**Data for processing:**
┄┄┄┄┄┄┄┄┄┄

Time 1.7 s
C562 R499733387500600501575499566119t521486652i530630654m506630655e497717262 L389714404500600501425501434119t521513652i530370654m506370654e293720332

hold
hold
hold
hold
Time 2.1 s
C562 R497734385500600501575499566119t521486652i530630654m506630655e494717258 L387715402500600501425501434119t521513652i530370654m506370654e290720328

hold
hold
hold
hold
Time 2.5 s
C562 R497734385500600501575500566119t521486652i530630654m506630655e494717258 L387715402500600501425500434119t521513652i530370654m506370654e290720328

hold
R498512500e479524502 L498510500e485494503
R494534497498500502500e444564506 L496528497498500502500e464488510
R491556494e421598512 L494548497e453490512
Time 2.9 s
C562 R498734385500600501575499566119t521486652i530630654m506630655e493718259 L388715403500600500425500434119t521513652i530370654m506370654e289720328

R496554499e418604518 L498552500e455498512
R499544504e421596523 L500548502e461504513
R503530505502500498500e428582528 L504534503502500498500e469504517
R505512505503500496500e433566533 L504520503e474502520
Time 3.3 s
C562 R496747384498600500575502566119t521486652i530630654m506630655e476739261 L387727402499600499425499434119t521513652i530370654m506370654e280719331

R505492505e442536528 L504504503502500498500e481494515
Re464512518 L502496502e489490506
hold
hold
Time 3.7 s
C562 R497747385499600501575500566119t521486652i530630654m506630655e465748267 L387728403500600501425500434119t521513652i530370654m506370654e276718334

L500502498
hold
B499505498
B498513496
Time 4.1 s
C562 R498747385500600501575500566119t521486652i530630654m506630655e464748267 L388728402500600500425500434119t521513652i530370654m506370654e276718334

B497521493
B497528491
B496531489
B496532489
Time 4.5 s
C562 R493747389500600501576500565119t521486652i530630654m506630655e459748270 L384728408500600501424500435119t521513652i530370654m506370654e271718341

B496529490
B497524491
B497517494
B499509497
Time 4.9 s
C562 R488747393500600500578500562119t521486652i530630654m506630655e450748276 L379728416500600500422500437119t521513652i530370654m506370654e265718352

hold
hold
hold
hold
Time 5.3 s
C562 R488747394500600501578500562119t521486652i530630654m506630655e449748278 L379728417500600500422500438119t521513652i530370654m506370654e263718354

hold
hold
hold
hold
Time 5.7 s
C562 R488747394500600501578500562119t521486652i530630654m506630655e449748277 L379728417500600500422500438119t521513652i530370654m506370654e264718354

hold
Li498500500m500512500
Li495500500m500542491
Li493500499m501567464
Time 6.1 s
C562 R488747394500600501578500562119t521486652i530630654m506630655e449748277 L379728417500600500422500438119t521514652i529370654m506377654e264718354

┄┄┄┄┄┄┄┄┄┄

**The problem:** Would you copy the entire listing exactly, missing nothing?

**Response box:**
Time 1.7 s
C562 R499733387500600501575499566119t521486652i530630654m506630655e497717262 L389714404500600501425501434119t521513652i530370654m506370654e293720332

hold
hold
hold
hold
Time 2.1 s
C562 R497734385500600501575499566119t521486652i530630654m506630655e494717258 L387715402500600501425501434119t521513652i530370654m506370654e290720328

hold
hold
hold
hold
Time 2.5 s
C562 R497734385500600501575500566119t521486652i530630654m506630655e494717258 L387715402500600501425500434119t521513652i530370654m506370654e290720328

hold
R498512500e479524502 L498510500e485494503
R494534497498500502500e444564506 L496528497498500502500e464488510
R491556494e421598512 L494548497e453490512
Time 2.9 s
C562 R498734385500600501575499566119t521486652i530630654m506630655e493718259 L388715403500600500425500434119t521513652i530370654m506370654e289720328

R496554499e418604518 L498552500e455498512
R499544504e421596523 L500548502e461504513
R503530505502500498500e428582528 L504534503502500498500e469504517
R505512505503500496500e433566533 L504520503e474502520
Time 3.3 s
C562 R496747384498600500575502566119t521486652i530630654m506630655e476739261 L387727402499600499425499434119t521513652i530370654m506370654e280719331

R505492505e442536528 L504504503502500498500e481494515
Re464512518 L502496502e489490506
hold
hold
Time 3.7 s
C562 R497747385499600501575500566119t521486652i530630654m506630655e465748267 L387728403500600501425500434119t521513652i530370654m506370654e276718334

L500502498
hold
B499505498
B498513496
Time 4.1 s
C562 R498747385500600501575500566119t521486652i530630654m506630655e464748267 L388728402500600500425500434119t521513652i530370654m506370654e276718334

B497521493
B497528491
B496531489
B496532489
Time 4.5 s
C562 R493747389500600501576500565119t521486652i530630654m506630655e459748270 L384728408500600501424500435119t521513652i530370654m506370654e271718341

B496529490
B497524491
B497517494
B499509497
Time 4.9 s
C562 R488747393500600500578500562119t521486652i530630654m506630655e450748276 L379728416500600500422500437119t521513652i530370654m506370654e265718352

hold
hold
hold
hold
Time 5.3 s
C562 R488747394500600501578500562119t521486652i530630654m506630655e449748278 L379728417500600500422500438119t521513652i530370654m506370654e263718354

hold
hold
hold
hold
Time 5.7 s
C562 R488747394500600501578500562119t521486652i530630654m506630655e449748277 L379728417500600500422500438119t521513652i530370654m506370654e264718354

hold
Li498500500m500512500
Li495500500m500542491
Li493500499m501567464
Time 6.1 s
C562 R488747394500600501578500562119t521486652i530630654m506630655e449748277 L379728417500600500422500438119t521514652i529370654m506377654e264718354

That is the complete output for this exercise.